Remix.run Logo
logicprog 9 hours ago

I mean, you can literally clone my repo, run the Python that rebuilds the database and does the whole data analysis and to end from scratch, and verify that the numbers are accurate. I made the code for this analysis public for that exact reason. This wasn't just an LLM running unsupervised in a loop. I came up with the methodologies and metrics and data scraping strategies precisely myself, iterated on it to try to be as honest with what the data could show as possible.

sanitycheck 9 hours ago | parent | next [-]

I think the point people are making is that when the text has an "AI smell" (it does), we immediately lose trust in the veracity of any claim being made and feel like continuing to read what is possibly a hallucinated fiction is a complete waste of time.

At this point we're all used to skimming through thousands of AI-generated sentences every working day and constantly thinking "this is likely to be 20% bullshit", it's hard to turn that off even if I try.

logicprog 9 hours ago | parent [-]

Do you think it would help if I went through and manually rewrote all of the prose? If it would get people to listen, I'd be totally willing to do it. It's not like I don't like writing. I just was focused on something else when I was making this, namely trying to find a good methodology that isn't insane for this low amount of data.

JasonSage 8 hours ago | parent | next [-]

When there's no discernable human filter on the text output, reading the text suggests it's what the LLM produced and not what a human considered.

This is low-quality--every single day I witness Codex and Claude misunderstand, mislead, and hallucinate responses based on "assumptions" and I have to fact-check them.

If I wanted a statistical analysis and to be the human in the loop, I would ask the LLM myself, and I would definitely NOT read an article that just dumps the LLM output as-is.

bradrn 9 hours ago | parent | prev | next [-]

Yes, that would help considerably.

(Also, I suggest clearly acknowledging where AI was/wasn’t used. I like CuriosityC’s suggestion: https://news.ycombinator.com/item?id=48411968)

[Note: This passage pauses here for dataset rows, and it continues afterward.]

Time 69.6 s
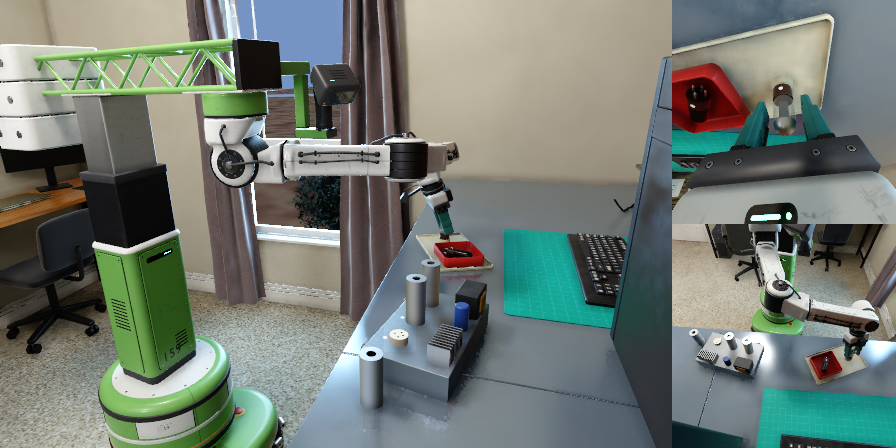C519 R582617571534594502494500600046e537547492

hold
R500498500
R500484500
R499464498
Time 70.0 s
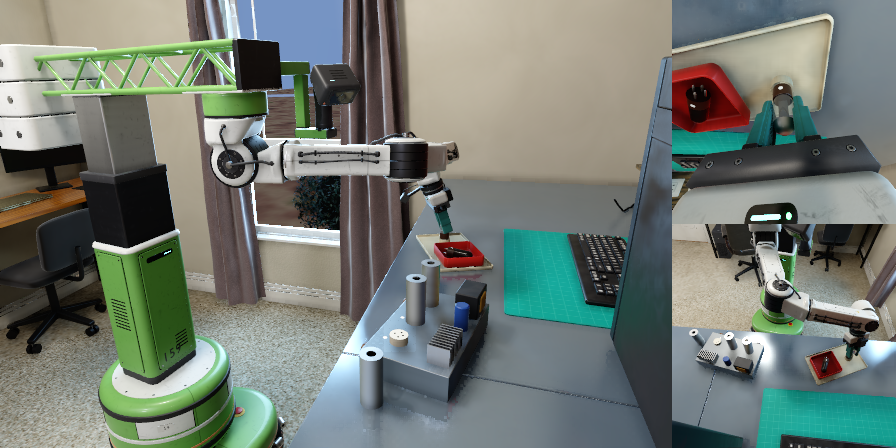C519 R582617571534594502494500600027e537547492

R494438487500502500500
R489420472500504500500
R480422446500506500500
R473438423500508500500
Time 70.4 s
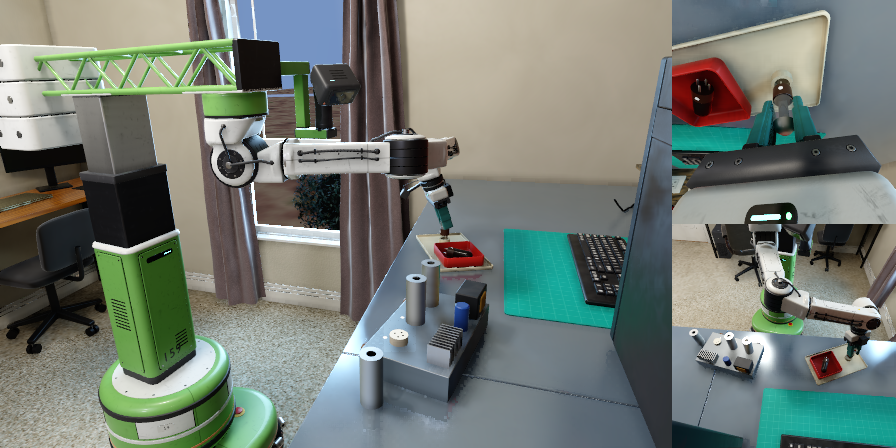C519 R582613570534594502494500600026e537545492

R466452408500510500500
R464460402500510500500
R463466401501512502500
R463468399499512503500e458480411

logicprog 8 hours ago | parent [-]

Alright, I'll do that. Although, sadly, I already posted it here, so I won't be able to post it again — I'll be stuck with this trash comments section that doesn't deal with any of the actual claims, just the aesthetics.

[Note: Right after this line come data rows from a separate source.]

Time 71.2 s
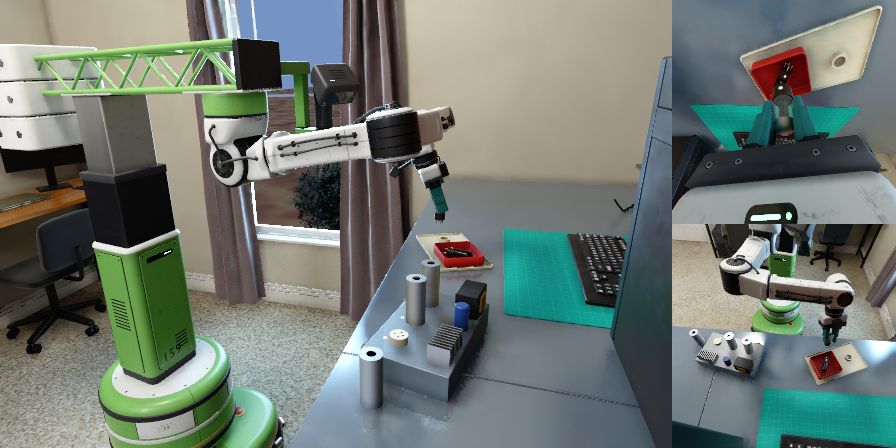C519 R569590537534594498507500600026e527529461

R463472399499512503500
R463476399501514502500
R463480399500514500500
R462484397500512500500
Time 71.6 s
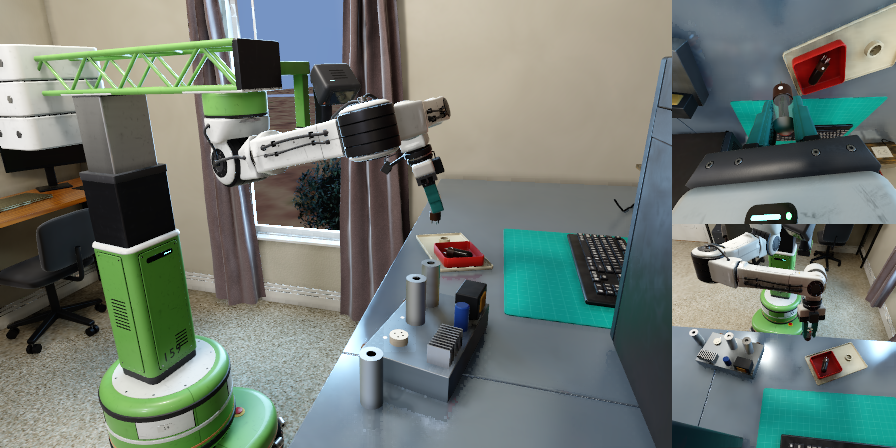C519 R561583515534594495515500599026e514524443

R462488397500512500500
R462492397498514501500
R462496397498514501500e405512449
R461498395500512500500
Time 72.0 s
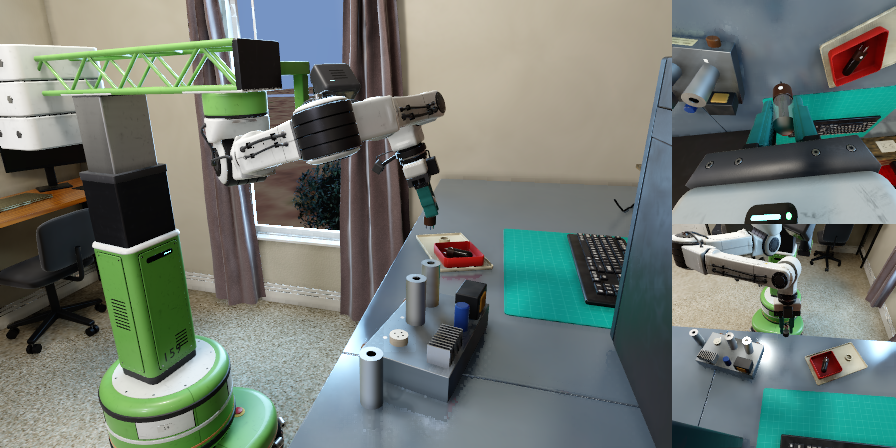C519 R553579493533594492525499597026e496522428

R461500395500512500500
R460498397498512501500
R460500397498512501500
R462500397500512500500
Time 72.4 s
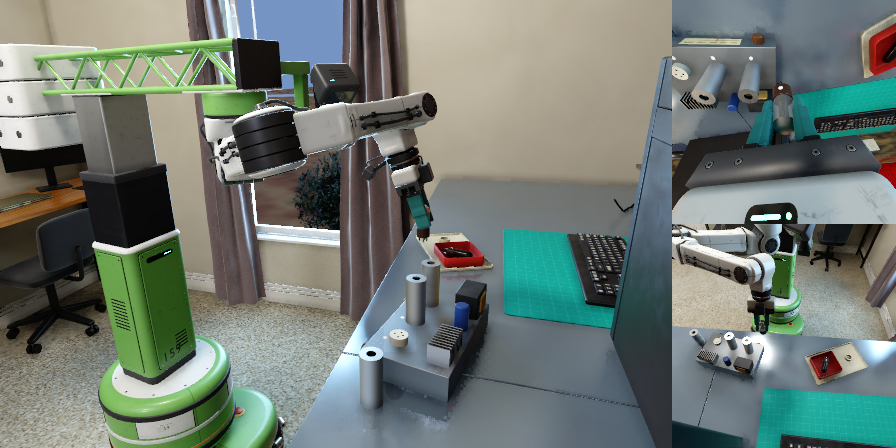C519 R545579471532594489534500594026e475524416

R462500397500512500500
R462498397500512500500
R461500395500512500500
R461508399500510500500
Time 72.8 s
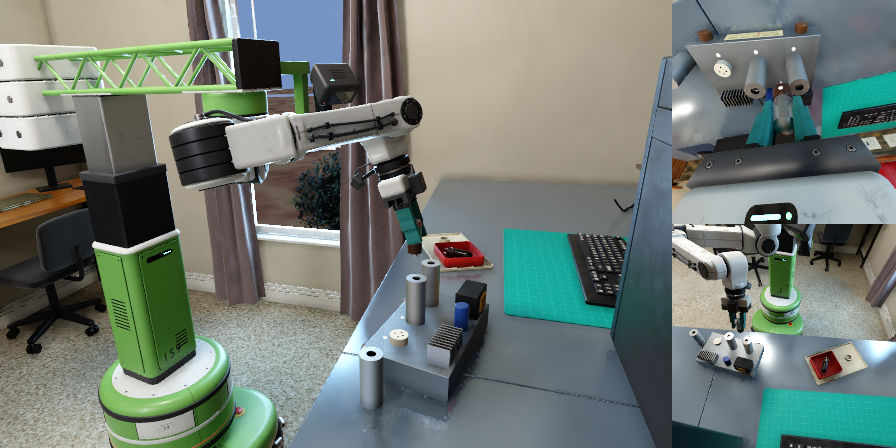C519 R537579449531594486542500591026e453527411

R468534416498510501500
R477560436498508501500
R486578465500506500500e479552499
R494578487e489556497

sanitycheck 8 hours ago | parent | prev [-]

I'm pretty sure more people would read it to the end if it didn't seem like AI output, yes.. At the very least you would have fewer (maybe not 0!) comments here saying it's AI slop.

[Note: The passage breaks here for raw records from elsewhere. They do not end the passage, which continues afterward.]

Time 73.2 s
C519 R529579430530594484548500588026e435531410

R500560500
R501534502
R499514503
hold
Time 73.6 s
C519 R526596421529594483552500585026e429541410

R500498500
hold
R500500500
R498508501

BigTTYGothGF 8 hours ago | parent | prev [-]

> I mean, you can literally

You didn't care enough to make a good writeup, why should we believe that you cared enough to make a good analysis?

skeledrew 8 hours ago | parent [-]

You don't have to believe. The repository is there for anyone to attempt reproducing the results. Criticisms without proof when there's a pretty straightforward way toward that proof are pointless. Go run the experiment and rip that apart if it doesn't hold up. And until then, refrain from criticizing.